19. Not understanding repayment terms

With most federal student loans, you have a six-month grace period between the time you graduate and the time you actually have to start making payments on what you owe. With private loans, that's not always the case. In fact, some private lenders may require that you start paying while you're still in school. This is something you need to be aware of before you borrow.

After You're Approved

Money Hand Holding Bankroll Girls February 08, 20117
Money Hand Holding Bankroll Girls February 08, 20117 © Steven Depolo (CC BY 2.0) via Flickr

20. Skimming over the fine print

Once your financial aid application gets the green light, your lender should send you information outlining the loan's terms. It will include a breakdown of the interest rate, your repayment options, an amortization schedule and an outline of penalties that apply if you default. Read everything carefully to make sure you understand exactly what you're agreeing to.

21. Accepting the full aid package

Borrowing more than you actually need to is one of the worst financial aid mistakes you can make. Your lender charges you interest on every penny, regardless of whether you're using it to pay for your tuition or cover your everyday expenses. Unless you're comfortable taking on unnecessary debt (and you may not realize your comfort level until years from now), it's wiser to take only what's required to meet your education costs.
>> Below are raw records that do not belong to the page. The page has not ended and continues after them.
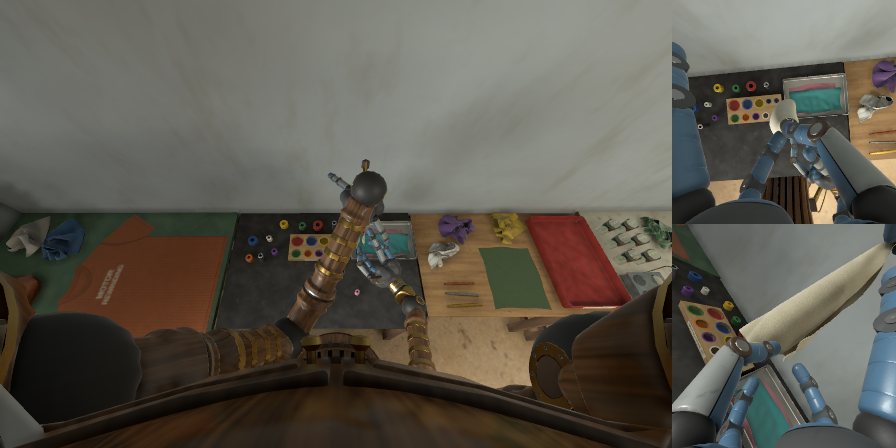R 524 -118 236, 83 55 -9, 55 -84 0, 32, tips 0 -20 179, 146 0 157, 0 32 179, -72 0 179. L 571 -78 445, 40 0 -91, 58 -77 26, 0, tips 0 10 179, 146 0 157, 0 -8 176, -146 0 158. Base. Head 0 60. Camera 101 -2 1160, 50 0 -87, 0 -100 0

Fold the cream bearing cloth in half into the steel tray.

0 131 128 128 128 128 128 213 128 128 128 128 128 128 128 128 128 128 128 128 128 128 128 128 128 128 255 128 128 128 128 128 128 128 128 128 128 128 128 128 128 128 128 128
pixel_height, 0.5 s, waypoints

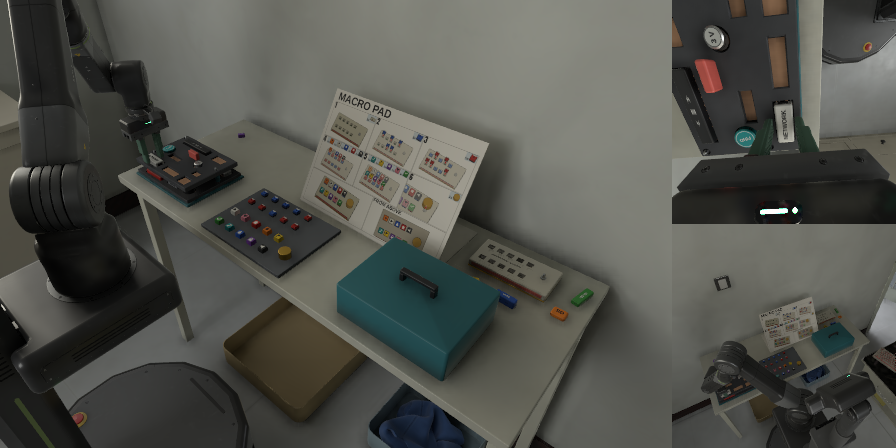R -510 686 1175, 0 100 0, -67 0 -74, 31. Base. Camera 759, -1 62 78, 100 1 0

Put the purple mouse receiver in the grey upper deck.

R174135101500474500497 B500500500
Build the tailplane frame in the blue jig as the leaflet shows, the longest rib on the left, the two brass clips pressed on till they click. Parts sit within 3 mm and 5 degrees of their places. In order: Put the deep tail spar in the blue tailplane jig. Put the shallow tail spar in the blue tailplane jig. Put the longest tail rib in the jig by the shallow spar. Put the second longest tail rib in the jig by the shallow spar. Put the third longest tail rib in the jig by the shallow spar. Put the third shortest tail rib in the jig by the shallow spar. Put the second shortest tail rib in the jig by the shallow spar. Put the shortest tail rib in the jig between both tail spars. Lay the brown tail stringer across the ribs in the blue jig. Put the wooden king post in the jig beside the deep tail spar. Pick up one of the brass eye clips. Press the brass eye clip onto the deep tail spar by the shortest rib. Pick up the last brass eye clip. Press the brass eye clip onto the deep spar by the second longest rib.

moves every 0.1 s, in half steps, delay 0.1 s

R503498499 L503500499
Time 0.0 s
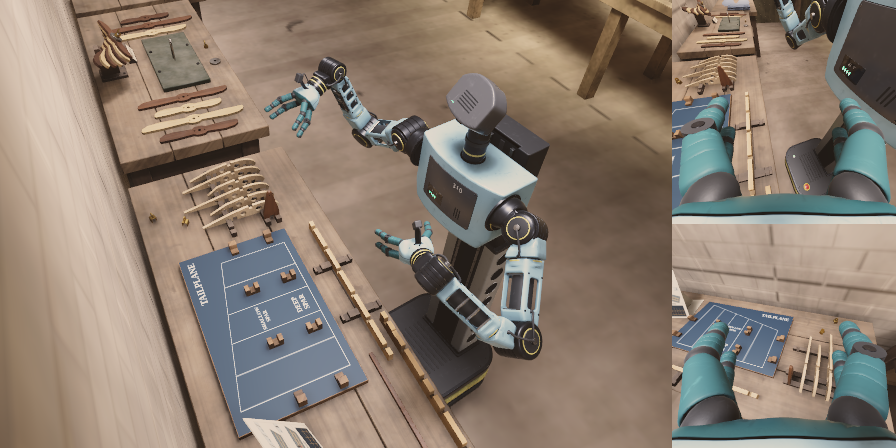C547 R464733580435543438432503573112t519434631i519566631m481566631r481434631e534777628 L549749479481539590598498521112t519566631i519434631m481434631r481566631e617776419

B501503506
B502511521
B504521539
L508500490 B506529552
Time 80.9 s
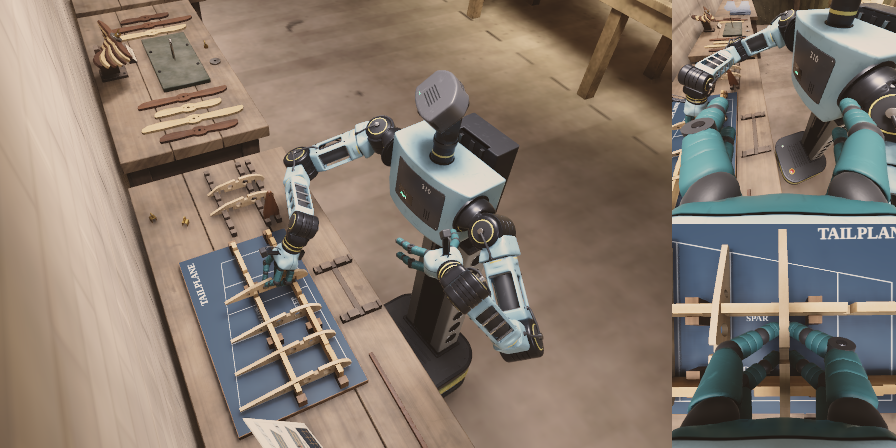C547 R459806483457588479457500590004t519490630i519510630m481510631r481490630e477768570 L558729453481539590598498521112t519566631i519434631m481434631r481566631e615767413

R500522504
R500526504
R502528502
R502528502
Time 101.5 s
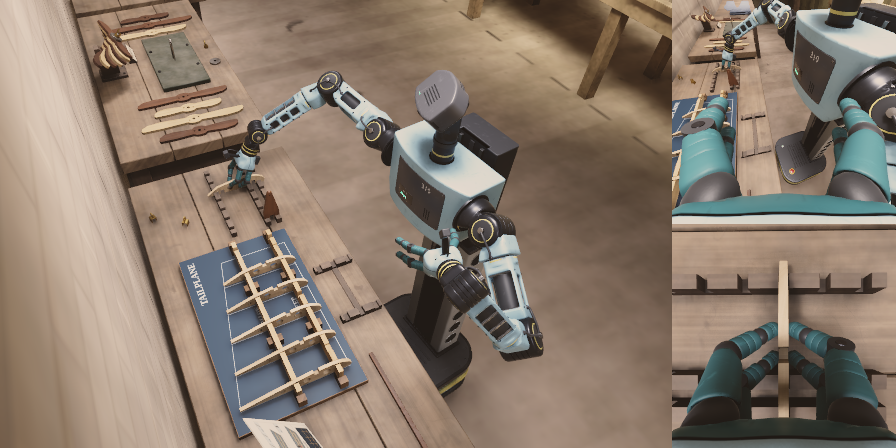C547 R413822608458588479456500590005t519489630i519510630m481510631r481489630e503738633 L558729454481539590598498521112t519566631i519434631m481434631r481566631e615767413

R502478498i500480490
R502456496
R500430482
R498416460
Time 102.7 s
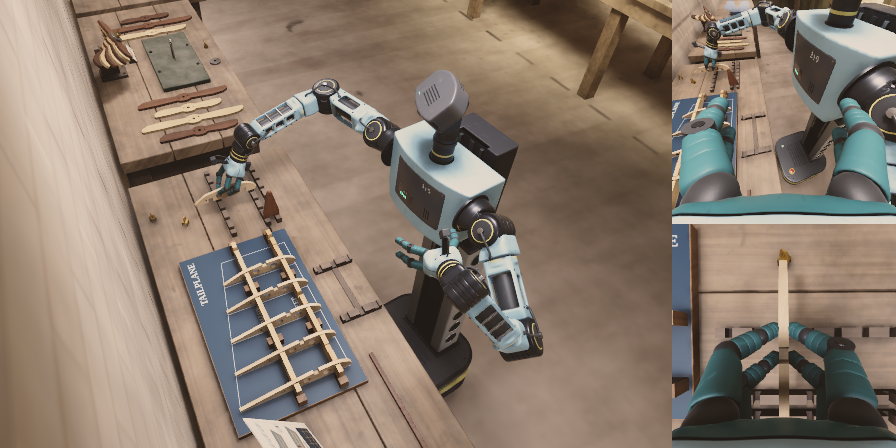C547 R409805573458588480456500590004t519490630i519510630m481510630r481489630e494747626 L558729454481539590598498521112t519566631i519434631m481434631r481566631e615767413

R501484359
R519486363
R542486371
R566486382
22. Choosing the wrong repayment plan

How you choose to pay back student loans plays a big part in determining the actual price of borrowing. Going with a standard 10-year plan means your monthly payments will be higher, but you'll shell out less in interest. Opting for a graduated or income-based repayment plan makes your monthly payments more affordable if you don’t earn a lot when you graduate, but the interest cost is higher. Similar options are available with private loans, and some lenders may even let you just pay the interest for the first few years. Reading up on the different repayment choices can help you decide which one is the right pick.

23. Forgetting to reapply for aid

Financial aid isn't something you can apply for once and forget about. If you take out federal loans, you'll need to complete a new FAFSA every year to maintain your eligibility. Students who borrow through private lenders also have to reapply annually. The other big problem you can run into is assuming your aid package will be the same from year to year. You could be in for a shock if the size of your award is drastically reduced because of changes in your financial situation.